Application patterns

  • Function chaining:

    a sequence of functions executes in a specific orde

    the output of one function is applied to the input of another function

  • Fan-out/fan-in:

    execute multiple functions in parallel and then wait for all functions to finish

  • Async HTTP APIs:

    HTTP endpoint trigger the long-running action. Then, redirect the client to a status endpoint that the client polls to learn when the operation is finished

    Function must include DurableClient input binding

  • Monitor:

    recurring process in a workflow. An example is polling until specific conditions are met

  • Human interaction:

    Involving humans in an automated process

    timeouts and compensation logic

Durable Functions types and features

  • Orchestrator functions describe how actions are executed and the order in which actions are executed

    • different types of actions, including activity functions, sub-orchestrations, waiting for external events, HTTP, and timers.
  • Activity Function: basic unit of work in a durable function. DurableActivityContext as a parameter Activity functions can only have a single value passed to them (Array / Tuple supported!). activity functions only guarantee at least once execution. You can trigger an activity function only from an orchestrator function.

  • Entity functions: reading and updating state . Entities are accessed via a unique identifier Operations on entities require that you specify the Entity ID of the target entity, and the Operation name,

  • Client functions: The primary way to deliver these messages is by using an orchestrator client binding, or an entity client binding. Any non-orchestrator function can be a client function.
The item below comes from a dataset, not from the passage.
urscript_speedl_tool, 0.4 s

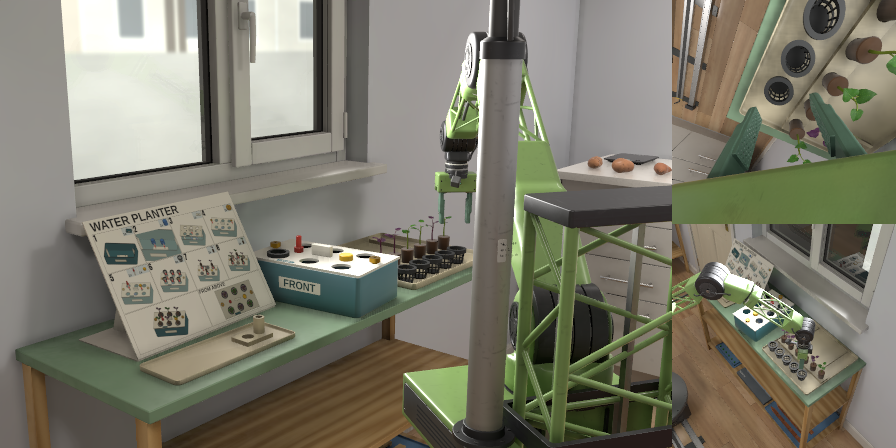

What makes a function a client function is its use of the durable client output binding Orchestrator and entity functions cannot be triggered directly using the buttons in Azure Portal

Task hubs

logical container for durable storage resources

Task Hub in Azure Storage resources:

  • 1 or more control queue
  • 1 work-item queue
  • 1 history table
  • 1 instance table
  • 1 storage container (1 or more lease BLOB)

Durable orchestrations

  • define function workflows using procedural code
  • call other durable functions synchronously and asynchronously
  • Execution progress is automatically checkpointed

Features and patterns

  • Sub-orchestrations
  • Durable timers
  • External events
  • Error handling
  • Critical sections (LockAsync)
  • Calling HTTP endpoints
  • Passing multiple parameters (Array / Tuple)

Durable Timers

implement delays or to set up timeouts with context.CreateTimer

Send and wait for events

wait and listen for external events.

handling human interaction or other external triggers

context.WaitForExternalEvent

RaiseEventAsync method takes eventName and eventData as parameters. The event data must be JSON-serializable.